Не было средства, к которому не прибегала бы бабушка, чтобы вырвать внучку из-под опеки миссионеров. Испробовав все способы от самых прямолинейных до самых затейливых, бабушка обратилась за помощью к гражданским властям, представленным офицером, которого она застала дома полураздетым в тот момент, когда он стрелял из винтовки в темную, одиноко висящую посреди раскаленного неба тучу. Он старался продырявить тучу, чтобы пошел дождь, и, время от времени прекращая ожесточенную и бесплодную пальбу, слушал бабушку.
— Я ничего не могу сделать, — сказал он в конце концов. — По конкордату, монахи могут держать девочку, пока она не станет совершеннолетней. Или пока не выйдет замуж.
— Зачем же вас тогда здесь держат? — спросила бабушка.
— Чтобы я устраивал дождь, — ответил алькальд. Тут, видя, что туча вне его досягаемости, он отвлекся от своих общественных обязанностей и полностью занялся бабушкой.
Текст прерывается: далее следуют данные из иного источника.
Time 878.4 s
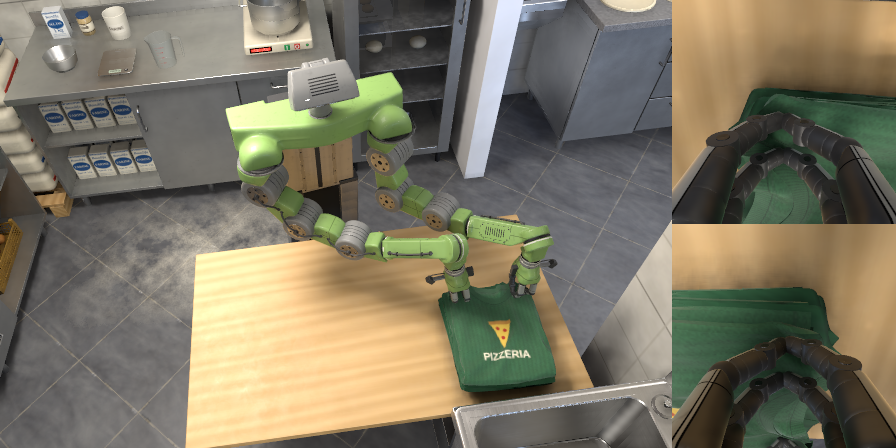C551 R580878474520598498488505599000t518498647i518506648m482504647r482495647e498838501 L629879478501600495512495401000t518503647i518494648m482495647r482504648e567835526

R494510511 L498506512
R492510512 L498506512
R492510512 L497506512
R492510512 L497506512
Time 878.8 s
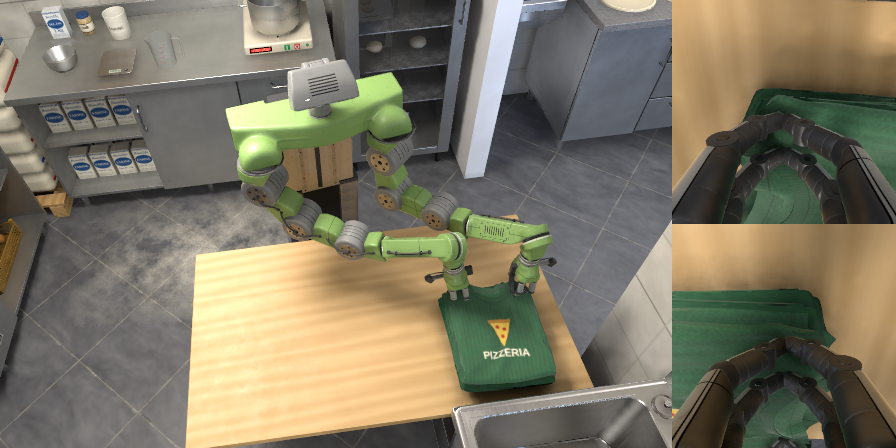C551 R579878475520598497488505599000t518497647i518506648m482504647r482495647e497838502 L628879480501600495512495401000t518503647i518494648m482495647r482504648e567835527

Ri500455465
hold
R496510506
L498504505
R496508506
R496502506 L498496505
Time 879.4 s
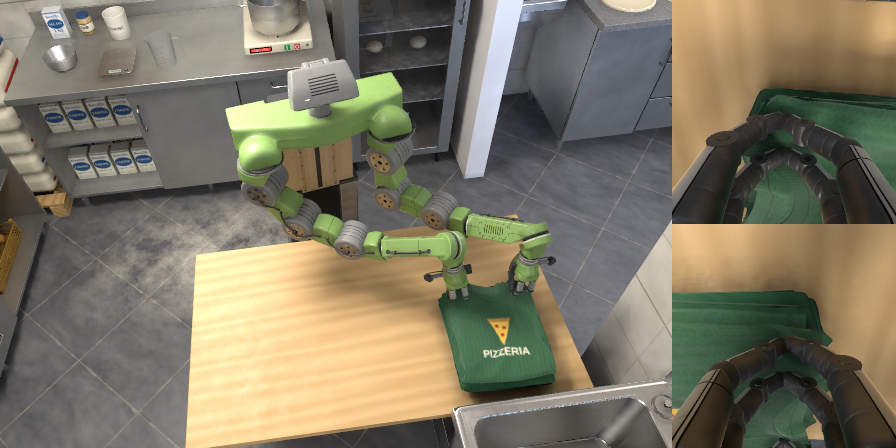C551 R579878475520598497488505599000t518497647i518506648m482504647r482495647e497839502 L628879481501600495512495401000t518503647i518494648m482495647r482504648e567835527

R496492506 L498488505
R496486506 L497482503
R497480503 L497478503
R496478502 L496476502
— Вам нужен солидный человек, который мог бы за вас поручиться, — сказал он. — Кто-нибудь, кто подтвердил бы вашу нравственность и добропорядочность в письменном виде. Вы случайно не слышали о сенаторе Онесимо Санчесе?
В голосе бабушки, сидевшей на самом припеке, на скамеечке, чересчур узкой для галактических размеров ее зада, прозвучала величественная ярость:
— Я — бедная одинокая женщина, покинутая в бескрайней пустыне.
Алькальд, правый глаз которого косил из-за жары, взглянул на нее с жалостью.
— Тогда, сеньора, не тратьте времени попусту, — сказал он. — Что с возу упало…
Бабушка, однако, этого так не оставила. Она разбила палатку напротив монастыря и впала в задумчивость одинокого воина, осадившего укрепленный город. Бродяга-фотограф, хорошо знавший бабушку, увидев, как пристально глядит она на монастырь, сидя на солнцепеке, сложил свои пожитки на багажник велосипеда и приготовился ехать.
— Посмотрим, кому первому надоест, — сказала бабушка. — Им или мне.
— Они здесь уже триста лет, и пока не надоело, — ответил фотограф. — Я поехал.
Бабушка заметила наконец нагруженный велосипед:
— Ты куда едешь?
— Куда глаза глядят. Мир велик, — сказал фотограф. И уехал.
Бабушка вздохнула:
— Не так велик, как тебе кажется, подонок.